January 10, 2025 - 4 minute read


AI Gears

Image created with ChatGPT by Prof. Bill Selak.

Bill Selak, adjunct faculty member in Concordia’s MAEd: Learning, Design & Technology program and Director of Technology at Hillbrook School, a private K-12 institution in San Jose, is an early adopter of technology, which befits his role teaching college students and children of high-level tech employees in Silicon Valley. In Selak’s view, generative Artificial Intelligence (AI) is already changing society and classrooms as much as electricity did more than 100 years ago.
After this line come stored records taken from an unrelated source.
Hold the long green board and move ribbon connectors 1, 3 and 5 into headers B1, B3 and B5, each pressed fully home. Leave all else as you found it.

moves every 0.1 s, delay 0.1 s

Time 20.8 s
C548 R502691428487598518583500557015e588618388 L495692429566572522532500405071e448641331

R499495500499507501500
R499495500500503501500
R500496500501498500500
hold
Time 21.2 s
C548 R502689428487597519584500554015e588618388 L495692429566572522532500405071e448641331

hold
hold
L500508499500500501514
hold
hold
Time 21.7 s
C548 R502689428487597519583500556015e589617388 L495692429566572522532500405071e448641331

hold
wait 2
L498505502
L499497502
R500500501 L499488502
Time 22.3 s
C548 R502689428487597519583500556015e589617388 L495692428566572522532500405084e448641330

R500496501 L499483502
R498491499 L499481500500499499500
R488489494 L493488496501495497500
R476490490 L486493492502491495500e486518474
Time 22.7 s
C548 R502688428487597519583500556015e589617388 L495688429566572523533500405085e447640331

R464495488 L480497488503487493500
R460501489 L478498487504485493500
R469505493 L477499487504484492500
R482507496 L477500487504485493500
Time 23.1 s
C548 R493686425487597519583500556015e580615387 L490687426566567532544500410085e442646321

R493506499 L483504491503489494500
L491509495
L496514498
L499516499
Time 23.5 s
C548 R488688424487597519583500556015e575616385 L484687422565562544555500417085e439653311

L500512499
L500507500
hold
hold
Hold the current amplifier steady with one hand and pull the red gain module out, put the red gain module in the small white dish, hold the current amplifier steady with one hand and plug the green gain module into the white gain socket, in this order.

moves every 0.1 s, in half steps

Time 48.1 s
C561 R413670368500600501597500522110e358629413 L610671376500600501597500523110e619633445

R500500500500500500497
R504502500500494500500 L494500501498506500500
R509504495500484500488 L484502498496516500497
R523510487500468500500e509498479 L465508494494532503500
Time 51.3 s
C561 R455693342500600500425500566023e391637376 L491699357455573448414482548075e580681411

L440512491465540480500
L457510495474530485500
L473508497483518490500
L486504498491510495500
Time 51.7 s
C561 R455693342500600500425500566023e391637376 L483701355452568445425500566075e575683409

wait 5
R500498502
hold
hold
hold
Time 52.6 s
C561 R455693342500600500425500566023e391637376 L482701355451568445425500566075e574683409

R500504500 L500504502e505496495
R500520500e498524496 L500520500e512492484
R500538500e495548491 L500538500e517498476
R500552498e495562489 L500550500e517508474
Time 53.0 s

“I agree with those who call this a Promethean moment,” Selak says, referring to the mythical entity who gave fire to humans. “AI is likely going to touch every part of our lives and students’ lives and transform things we know — and things don’t we even realize — in a profound way.”

Selak’s mission is to introduce educators to ways AI can help them communicate with parents, plan complex lessons, and teach students AI-related skills that workplaces now demand.

“I see a new piece of technology and immediately come up with a dozen reasons and ways it should be in a classroom,” Selak says. “I want to inspire and support teachers to use AI, all the while figuring out what on earth it is. There’s massive excitement.”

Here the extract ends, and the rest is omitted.